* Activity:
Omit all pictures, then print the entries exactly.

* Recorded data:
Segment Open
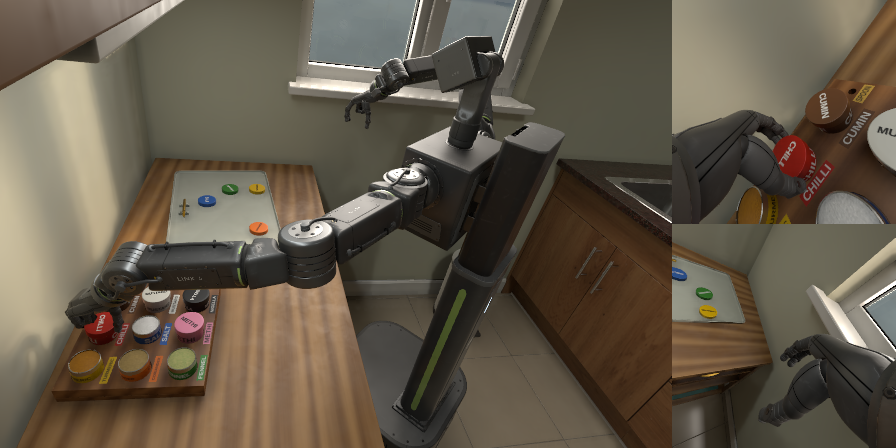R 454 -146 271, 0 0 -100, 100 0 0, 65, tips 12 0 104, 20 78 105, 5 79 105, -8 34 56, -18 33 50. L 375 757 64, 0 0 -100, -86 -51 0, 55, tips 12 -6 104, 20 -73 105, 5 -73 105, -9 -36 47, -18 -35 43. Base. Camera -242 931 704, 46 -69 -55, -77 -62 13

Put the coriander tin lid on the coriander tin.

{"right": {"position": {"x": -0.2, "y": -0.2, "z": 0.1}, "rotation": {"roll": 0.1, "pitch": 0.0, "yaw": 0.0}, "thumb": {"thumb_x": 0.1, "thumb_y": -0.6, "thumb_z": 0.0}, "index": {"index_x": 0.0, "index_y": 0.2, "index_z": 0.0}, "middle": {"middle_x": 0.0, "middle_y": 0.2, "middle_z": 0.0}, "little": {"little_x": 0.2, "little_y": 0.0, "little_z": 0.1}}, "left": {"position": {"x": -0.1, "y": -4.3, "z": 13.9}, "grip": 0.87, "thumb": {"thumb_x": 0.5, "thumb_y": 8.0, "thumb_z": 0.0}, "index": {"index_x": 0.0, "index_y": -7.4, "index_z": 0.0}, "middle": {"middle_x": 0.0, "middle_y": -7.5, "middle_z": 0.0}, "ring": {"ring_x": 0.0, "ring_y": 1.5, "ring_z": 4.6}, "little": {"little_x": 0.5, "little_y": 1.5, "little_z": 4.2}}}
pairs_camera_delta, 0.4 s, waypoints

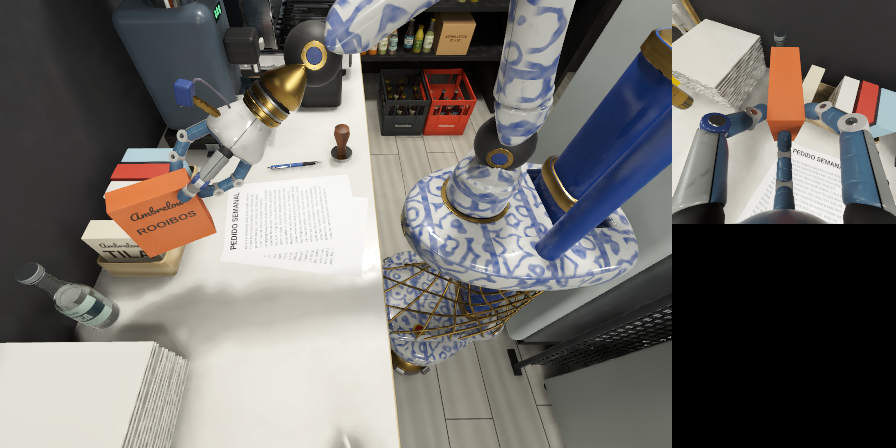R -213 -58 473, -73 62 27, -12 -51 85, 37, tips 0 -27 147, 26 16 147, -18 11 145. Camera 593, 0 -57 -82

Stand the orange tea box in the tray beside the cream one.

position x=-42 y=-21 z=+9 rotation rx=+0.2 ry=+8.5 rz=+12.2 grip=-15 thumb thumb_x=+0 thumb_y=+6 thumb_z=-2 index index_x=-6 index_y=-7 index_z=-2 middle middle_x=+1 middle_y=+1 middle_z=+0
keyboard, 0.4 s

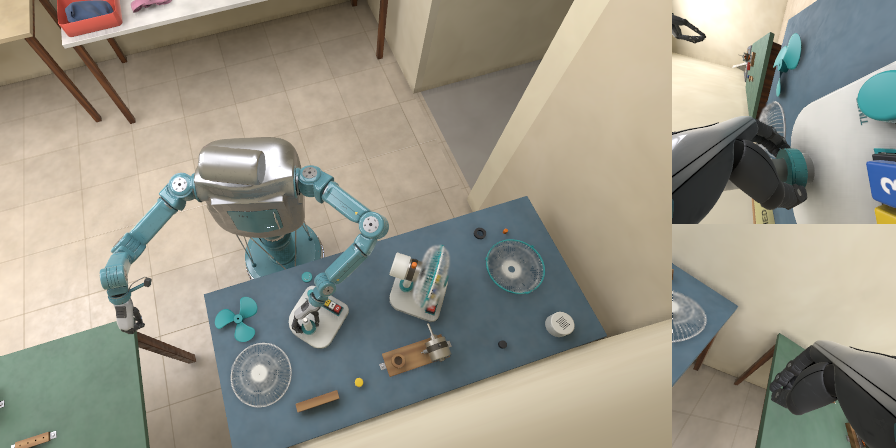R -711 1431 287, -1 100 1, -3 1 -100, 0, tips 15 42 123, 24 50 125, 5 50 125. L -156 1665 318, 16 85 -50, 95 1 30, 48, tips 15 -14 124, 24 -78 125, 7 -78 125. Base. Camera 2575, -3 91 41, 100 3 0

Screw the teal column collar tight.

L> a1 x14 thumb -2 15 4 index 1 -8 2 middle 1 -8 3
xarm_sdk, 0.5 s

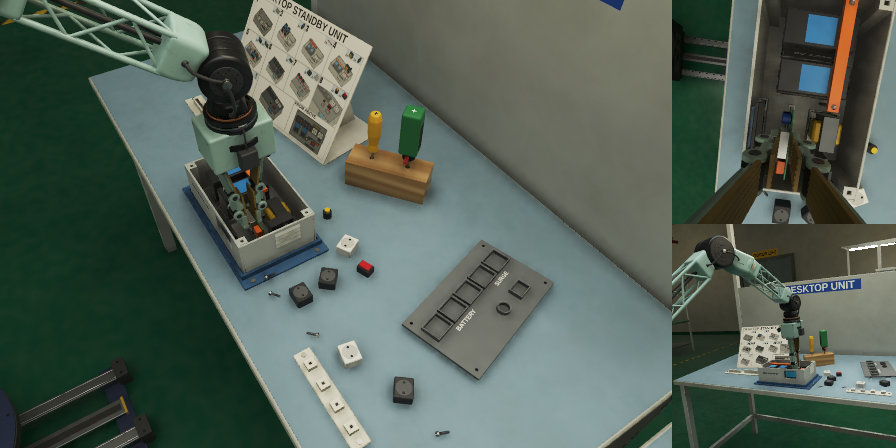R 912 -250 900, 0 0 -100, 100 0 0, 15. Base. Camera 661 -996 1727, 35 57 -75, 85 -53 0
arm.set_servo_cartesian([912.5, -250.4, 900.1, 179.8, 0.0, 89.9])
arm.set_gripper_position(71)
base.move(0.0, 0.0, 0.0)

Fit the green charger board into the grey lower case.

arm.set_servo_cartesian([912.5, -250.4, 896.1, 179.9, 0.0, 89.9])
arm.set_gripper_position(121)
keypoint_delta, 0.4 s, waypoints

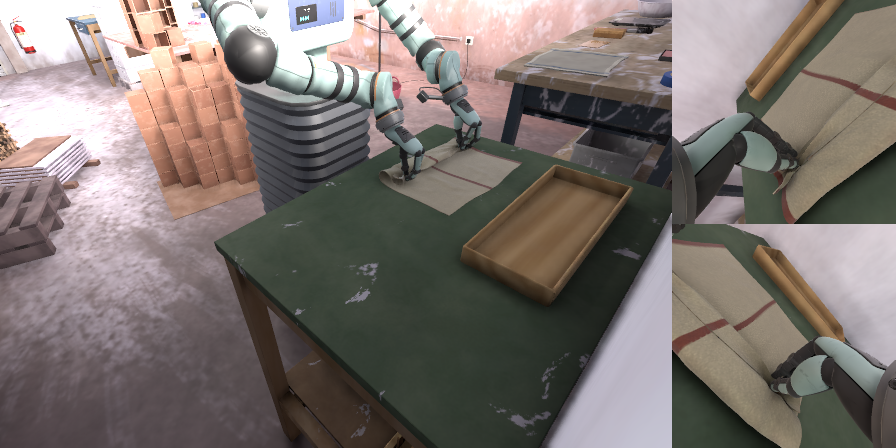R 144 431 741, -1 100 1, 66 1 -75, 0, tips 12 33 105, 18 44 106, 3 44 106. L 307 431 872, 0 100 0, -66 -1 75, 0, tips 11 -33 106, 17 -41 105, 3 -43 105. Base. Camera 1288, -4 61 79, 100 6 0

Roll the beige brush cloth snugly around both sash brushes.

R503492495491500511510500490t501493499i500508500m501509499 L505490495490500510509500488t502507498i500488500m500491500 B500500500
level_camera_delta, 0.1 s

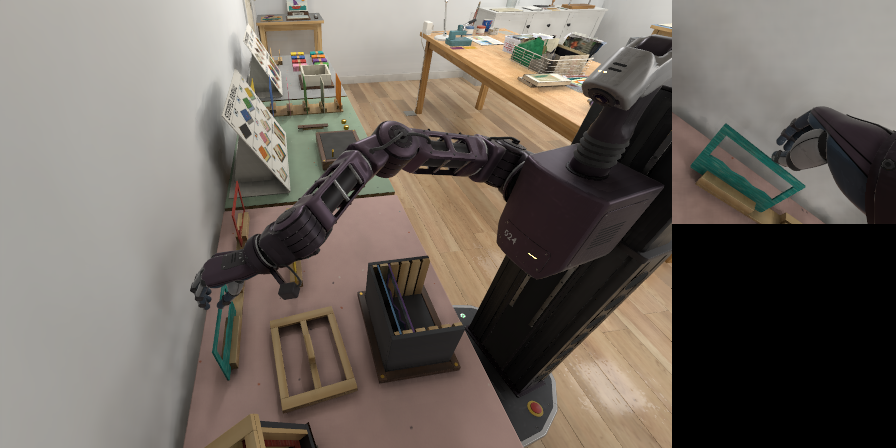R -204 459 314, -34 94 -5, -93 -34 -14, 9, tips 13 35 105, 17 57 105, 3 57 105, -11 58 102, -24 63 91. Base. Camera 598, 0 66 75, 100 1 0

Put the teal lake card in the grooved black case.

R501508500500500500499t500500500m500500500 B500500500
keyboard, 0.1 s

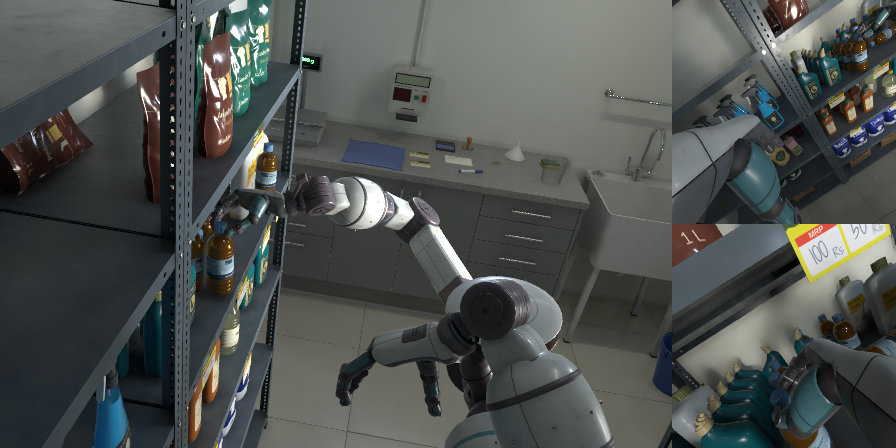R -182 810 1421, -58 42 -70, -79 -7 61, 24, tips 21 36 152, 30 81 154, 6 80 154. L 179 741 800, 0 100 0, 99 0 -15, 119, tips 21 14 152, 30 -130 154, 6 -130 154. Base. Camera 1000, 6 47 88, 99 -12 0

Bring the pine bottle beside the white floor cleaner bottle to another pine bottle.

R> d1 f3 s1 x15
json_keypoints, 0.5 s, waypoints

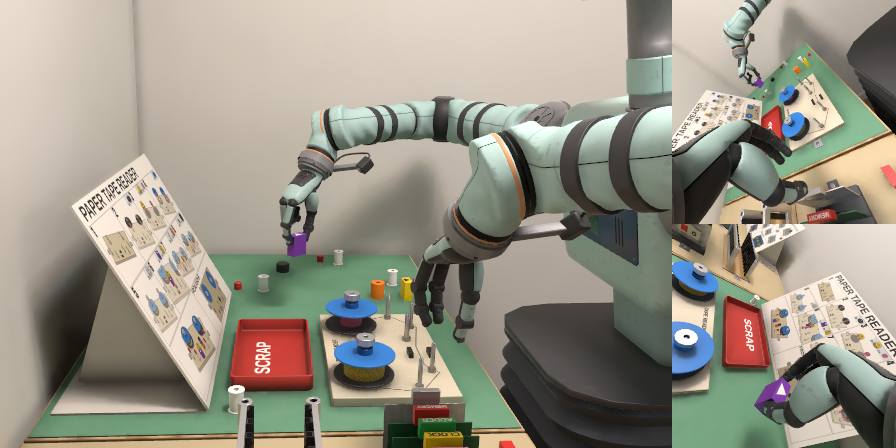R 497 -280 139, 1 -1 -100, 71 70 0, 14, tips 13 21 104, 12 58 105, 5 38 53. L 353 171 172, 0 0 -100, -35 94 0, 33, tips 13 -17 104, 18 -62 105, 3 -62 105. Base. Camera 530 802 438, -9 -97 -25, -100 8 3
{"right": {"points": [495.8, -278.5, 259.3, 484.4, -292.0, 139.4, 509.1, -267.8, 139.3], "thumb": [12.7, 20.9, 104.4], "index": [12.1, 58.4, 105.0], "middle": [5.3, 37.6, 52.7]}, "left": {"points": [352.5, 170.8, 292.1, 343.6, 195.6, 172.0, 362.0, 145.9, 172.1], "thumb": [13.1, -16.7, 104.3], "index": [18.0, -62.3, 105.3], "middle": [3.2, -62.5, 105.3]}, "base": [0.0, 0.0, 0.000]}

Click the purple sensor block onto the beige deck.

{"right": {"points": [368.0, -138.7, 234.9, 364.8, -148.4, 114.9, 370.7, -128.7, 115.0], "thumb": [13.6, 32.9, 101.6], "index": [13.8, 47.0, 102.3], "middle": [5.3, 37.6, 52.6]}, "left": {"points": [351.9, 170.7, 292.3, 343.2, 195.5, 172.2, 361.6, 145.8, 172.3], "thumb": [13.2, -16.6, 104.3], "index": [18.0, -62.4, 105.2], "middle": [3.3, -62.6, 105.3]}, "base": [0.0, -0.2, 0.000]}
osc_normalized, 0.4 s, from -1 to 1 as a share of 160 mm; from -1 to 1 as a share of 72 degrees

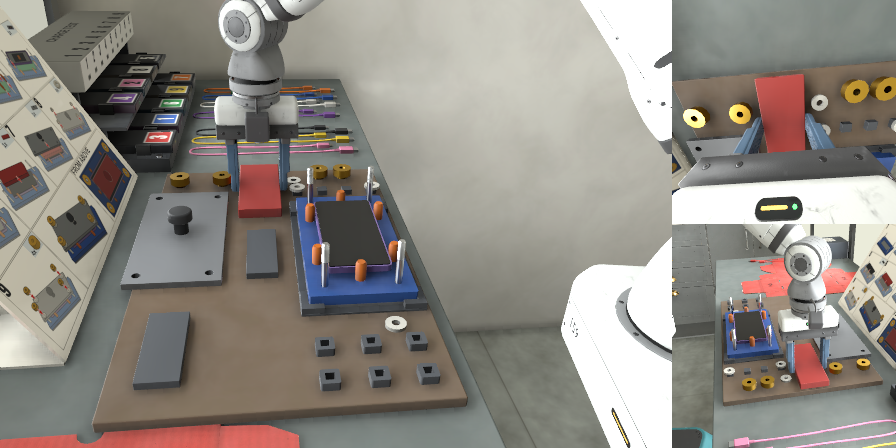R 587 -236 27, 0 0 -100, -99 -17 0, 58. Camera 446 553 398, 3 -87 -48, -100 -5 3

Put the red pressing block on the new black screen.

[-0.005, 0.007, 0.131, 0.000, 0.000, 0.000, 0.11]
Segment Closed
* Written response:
R 454 -146 271, 0 0 -100, 100 0 0, 65, tips 12 0 104, 20 78 105, 5 79 105, -8 34 56, -18 33 50. L 375 757 64, 0 0 -100, -86 -51 0, 55, tips 12 -6 104, 20 -73 105, 5 -73 105, -9 -36 47, -18 -35 43. Base. Camera -242 931 704, 46 -69 -55, -77 -62 13

Put the coriander tin lid on the coriander tin.

{"right": {"position": {"x": -0.2, "y": -0.2, "z": 0.1}, "rotation": {"roll": 0.1, "pitch": 0.0, "yaw": 0.0}, "thumb": {"thumb_x": 0.1, "thumb_y": -0.6, "thumb_z": 0.0}, "index": {"index_x": 0.0, "index_y": 0.2, "index_z": 0.0}, "middle": {"middle_x": 0.0, "middle_y": 0.2, "middle_z": 0.0}, "little": {"little_x": 0.2, "little_y": 0.0, "little_z": 0.1}}, "left": {"position": {"x": -0.1, "y": -4.3, "z": 13.9}, "grip": 0.87, "thumb": {"thumb_x": 0.5, "thumb_y": 8.0, "thumb_z": 0.0}, "index": {"index_x": 0.0, "index_y": -7.4, "index_z": 0.0}, "middle": {"middle_x": 0.0, "middle_y": -7.5, "middle_z": 0.0}, "ring": {"ring_x": 0.0, "ring_y": 1.5, "ring_z": 4.6}, "little": {"little_x": 0.5, "little_y": 1.5, "little_z": 4.2}}}
pairs_camera_delta, 0.4 s, waypoints

R -213 -58 473, -73 62 27, -12 -51 85, 37, tips 0 -27 147, 26 16 147, -18 11 145. Camera 593, 0 -57 -82

Stand the orange tea box in the tray beside the cream one.

position x=-42 y=-21 z=+9 rotation rx=+0.2 ry=+8.5 rz=+12.2 grip=-15 thumb thumb_x=+0 thumb_y=+6 thumb_z=-2 index index_x=-6 index_y=-7 index_z=-2 middle middle_x=+1 middle_y=+1 middle_z=+0
keyboard, 0.4 s

R -711 1431 287, -1 100 1, -3 1 -100, 0, tips 15 42 123, 24 50 125, 5 50 125. L -156 1665 318, 16 85 -50, 95 1 30, 48, tips 15 -14 124, 24 -78 125, 7 -78 125. Base. Camera 2575, -3 91 41, 100 3 0

Screw the teal column collar tight.

L> a1 x14 thumb -2 15 4 index 1 -8 2 middle 1 -8 3
xarm_sdk, 0.5 s

R 912 -250 900, 0 0 -100, 100 0 0, 15. Base. Camera 661 -996 1727, 35 57 -75, 85 -53 0
arm.set_servo_cartesian([912.5, -250.4, 900.1, 179.8, 0.0, 89.9])
arm.set_gripper_position(71)
base.move(0.0, 0.0, 0.0)

Fit the green charger board into the grey lower case.

arm.set_servo_cartesian([912.5, -250.4, 896.1, 179.9, 0.0, 89.9])
arm.set_gripper_position(121)
keypoint_delta, 0.4 s, waypoints

R 144 431 741, -1 100 1, 66 1 -75, 0, tips 12 33 105, 18 44 106, 3 44 106. L 307 431 872, 0 100 0, -66 -1 75, 0, tips 11 -33 106, 17 -41 105, 3 -43 105. Base. Camera 1288, -4 61 79, 100 6 0

Roll the beige brush cloth snugly around both sash brushes.

R503492495491500511510500490t501493499i500508500m501509499 L505490495490500510509500488t502507498i500488500m500491500 B500500500
level_camera_delta, 0.1 s

R -204 459 314, -34 94 -5, -93 -34 -14, 9, tips 13 35 105, 17 57 105, 3 57 105, -11 58 102, -24 63 91. Base. Camera 598, 0 66 75, 100 1 0

Put the teal lake card in the grooved black case.

R501508500500500500499t500500500m500500500 B500500500
keyboard, 0.1 s

R -182 810 1421, -58 42 -70, -79 -7 61, 24, tips 21 36 152, 30 81 154, 6 80 154. L 179 741 800, 0 100 0, 99 0 -15, 119, tips 21 14 152, 30 -130 154, 6 -130 154. Base. Camera 1000, 6 47 88, 99 -12 0

Bring the pine bottle beside the white floor cleaner bottle to another pine bottle.

R> d1 f3 s1 x15
json_keypoints, 0.5 s, waypoints

R 497 -280 139, 1 -1 -100, 71 70 0, 14, tips 13 21 104, 12 58 105, 5 38 53. L 353 171 172, 0 0 -100, -35 94 0, 33, tips 13 -17 104, 18 -62 105, 3 -62 105. Base. Camera 530 802 438, -9 -97 -25, -100 8 3
{"right": {"points": [495.8, -278.5, 259.3, 484.4, -292.0, 139.4, 509.1, -267.8, 139.3], "thumb": [12.7, 20.9, 104.4], "index": [12.1, 58.4, 105.0], "middle": [5.3, 37.6, 52.7]}, "left": {"points": [352.5, 170.8, 292.1, 343.6, 195.6, 172.0, 362.0, 145.9, 172.1], "thumb": [13.1, -16.7, 104.3], "index": [18.0, -62.3, 105.3], "middle": [3.2, -62.5, 105.3]}, "base": [0.0, 0.0, 0.000]}

Click the purple sensor block onto the beige deck.

{"right": {"points": [368.0, -138.7, 234.9, 364.8, -148.4, 114.9, 370.7, -128.7, 115.0], "thumb": [13.6, 32.9, 101.6], "index": [13.8, 47.0, 102.3], "middle": [5.3, 37.6, 52.6]}, "left": {"points": [351.9, 170.7, 292.3, 343.2, 195.5, 172.2, 361.6, 145.8, 172.3], "thumb": [13.2, -16.6, 104.3], "index": [18.0, -62.4, 105.2], "middle": [3.3, -62.6, 105.3]}, "base": [0.0, -0.2, 0.000]}
osc_normalized, 0.4 s, from -1 to 1 as a share of 160 mm; from -1 to 1 as a share of 72 degrees

R 587 -236 27, 0 0 -100, -99 -17 0, 58. Camera 446 553 398, 3 -87 -48, -100 -5 3

Put the red pressing block on the new black screen.

[-0.005, 0.007, 0.131, 0.000, 0.000, 0.000, 0.11]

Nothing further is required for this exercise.